A civilização humana tinha virado a página do quarto milênio e mal poderia ser reconhecida por alguém do século vinte e um. Nascimentos naturais tinham acabado há vários séculos e os controlados eram muito poucos e, na prática, o resultado de uma verdadeira obra de arte genética. As pessoas viviam mais de duzentos anos e, ainda assim, morriam mais por opção do que por outra causa. Tinha ficado óbvio para o ser humano que ninguém queria viver para sempre.
A Ciência tinha rompido barreiras muito além da imaginação. Por volta do século vinte e seis, finalmente o homem tinha conseguido decifrar  por completo, ou assim pensava, o enigma do tempo, as outras dimensões escondidas na nossa realidade e o que ante se chamava “buraco de minhoca”. Baseado nessas novas armas da Ciência, as Grandes Confederações da Terra construíram uma espécie de portal. Era um ponto onde se encontravam três enormes “jatos” de partículas vindo de três diferentes pontos do Sistema Solar: a Terra, a Lua e Marte. Isto só tinha sido possível quando dois séculos antes, a Grande Confederação do Norte anunciou ao mundo o que todos, de certa forma, já sabiam. Tinham conseguido dominar a antimatéria, conseguindo retirar dela fonte inesgotável de energia.
Pela primeira vez, um humano poderia ser enviado para uma outra galáxia, quase instantaneamente. Nas primeiras décadas, porém, houve muita decepção. Muitos astronautas partiam, mas não voltavam. Havia algo que os cientistas ainda não sabiam, não dominavam. No ano de 2623, entretanto, aconteceu.
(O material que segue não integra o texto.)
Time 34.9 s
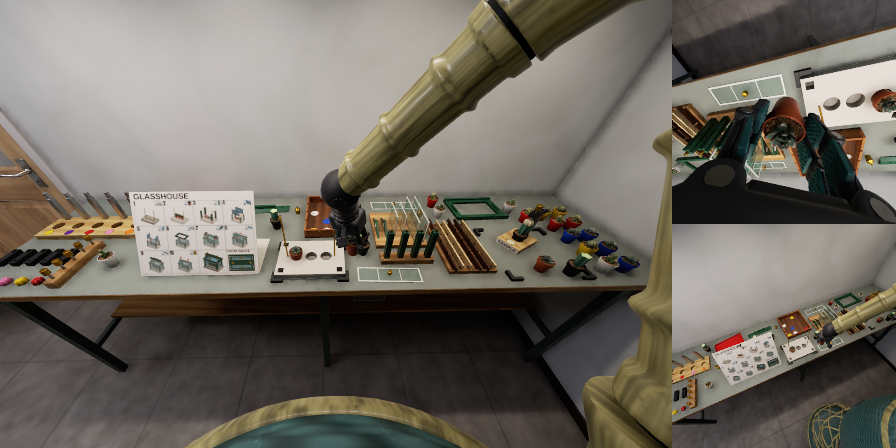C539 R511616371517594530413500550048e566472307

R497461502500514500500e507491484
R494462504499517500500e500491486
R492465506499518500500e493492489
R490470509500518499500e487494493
Cinco astronautas voltaram de uma missão na Galáxia de Andrômeda. Foi terrível, entretanto, pois apenas seus esqueletos retornaram. Como se eles tivessem envelhecido repentinamente, mais de duzentos anos. Apesar disso, era uma grande esperança. As viagens espaciais normais continuavam intensas e havia colônias em diversos planetas do Sistema Solar. A exploração do Cosmos usando o portal, no entanto, foi suspensa usando pessoas. Usavam-se robôs e animais.  O conhecimento desta tecnologia aumentou radicalmente e, justamente, quando tudo parecia sob controle, algo ainda mais extraordinário aconteceu. Era o ano de 2823, curiosamente 200 anos depois que os esqueletos dos cinco cosmonautas voltaram. Uma outra equipe de três homens também voltou. Estavam vivos, mas mesmo com todo o avanço da Genética e da Medicina, eles nunca foram recuperados completamente. Havia algo ao mesmo tempo sinistro e fascinante com a equação tempo espaço que os cientistas não conseguiam controlar. Aquele momento foi decisivo. Os dados obtidos pela volta da nave “Centurion”, mais todo o conhecimento obtido nos últimos 200 anos, parecia ter dado um controle quase completo sobre a maneira de como fazer uma viagem segura de ida e volta através do portal.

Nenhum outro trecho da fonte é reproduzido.